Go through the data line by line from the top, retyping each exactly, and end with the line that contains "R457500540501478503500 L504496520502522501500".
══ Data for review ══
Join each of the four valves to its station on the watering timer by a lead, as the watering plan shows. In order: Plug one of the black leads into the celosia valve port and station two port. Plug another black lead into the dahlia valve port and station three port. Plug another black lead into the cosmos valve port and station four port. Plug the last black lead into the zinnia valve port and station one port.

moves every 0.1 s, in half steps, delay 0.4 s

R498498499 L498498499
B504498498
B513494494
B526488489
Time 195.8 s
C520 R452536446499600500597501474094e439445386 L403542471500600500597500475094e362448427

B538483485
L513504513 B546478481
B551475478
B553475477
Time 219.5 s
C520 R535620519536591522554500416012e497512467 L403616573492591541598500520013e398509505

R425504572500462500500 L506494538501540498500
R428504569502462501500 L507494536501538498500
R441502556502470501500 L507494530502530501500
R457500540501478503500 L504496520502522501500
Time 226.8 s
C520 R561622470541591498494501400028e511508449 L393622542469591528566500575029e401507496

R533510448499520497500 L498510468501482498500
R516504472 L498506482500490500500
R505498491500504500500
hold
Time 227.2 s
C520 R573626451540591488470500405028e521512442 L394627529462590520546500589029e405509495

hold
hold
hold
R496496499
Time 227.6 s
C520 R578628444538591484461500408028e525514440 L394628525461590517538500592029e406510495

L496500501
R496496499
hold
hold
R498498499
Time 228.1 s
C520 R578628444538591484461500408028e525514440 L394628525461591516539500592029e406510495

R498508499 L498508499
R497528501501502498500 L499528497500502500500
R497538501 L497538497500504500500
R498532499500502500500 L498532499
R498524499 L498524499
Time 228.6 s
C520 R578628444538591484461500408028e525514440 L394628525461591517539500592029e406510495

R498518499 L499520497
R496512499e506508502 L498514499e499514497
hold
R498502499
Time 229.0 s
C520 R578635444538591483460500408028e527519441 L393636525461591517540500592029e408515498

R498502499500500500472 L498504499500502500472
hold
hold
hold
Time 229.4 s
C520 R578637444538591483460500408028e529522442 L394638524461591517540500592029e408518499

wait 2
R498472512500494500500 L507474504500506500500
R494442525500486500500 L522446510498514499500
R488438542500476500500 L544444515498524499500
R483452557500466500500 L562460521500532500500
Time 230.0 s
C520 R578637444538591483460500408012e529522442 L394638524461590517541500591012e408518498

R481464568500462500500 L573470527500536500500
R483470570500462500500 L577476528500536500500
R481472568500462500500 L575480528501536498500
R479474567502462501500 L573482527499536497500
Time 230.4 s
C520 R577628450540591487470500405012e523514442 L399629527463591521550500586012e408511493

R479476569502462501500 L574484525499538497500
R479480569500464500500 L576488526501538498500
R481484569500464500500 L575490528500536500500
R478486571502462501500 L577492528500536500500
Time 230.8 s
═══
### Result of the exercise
Join each of the four valves to its station on the watering timer by a lead, as the watering plan shows. In order: Plug one of the black leads into the celosia valve port and station two port. Plug another black lead into the dahlia valve port and station three port. Plug another black lead into the cosmos valve port and station four port. Plug the last black lead into the zinnia valve port and station one port.

moves every 0.1 s, in half steps, delay 0.4 s

R498498499 L498498499
B504498498
B513494494
B526488489
Time 195.8 s
C520 R452536446499600500597501474094e439445386 L403542471500600500597500475094e362448427

B538483485
L513504513 B546478481
B551475478
B553475477
Time 219.5 s
C520 R535620519536591522554500416012e497512467 L403616573492591541598500520013e398509505

R425504572500462500500 L506494538501540498500
R428504569502462501500 L507494536501538498500
R441502556502470501500 L507494530502530501500
R457500540501478503500 L504496520502522501500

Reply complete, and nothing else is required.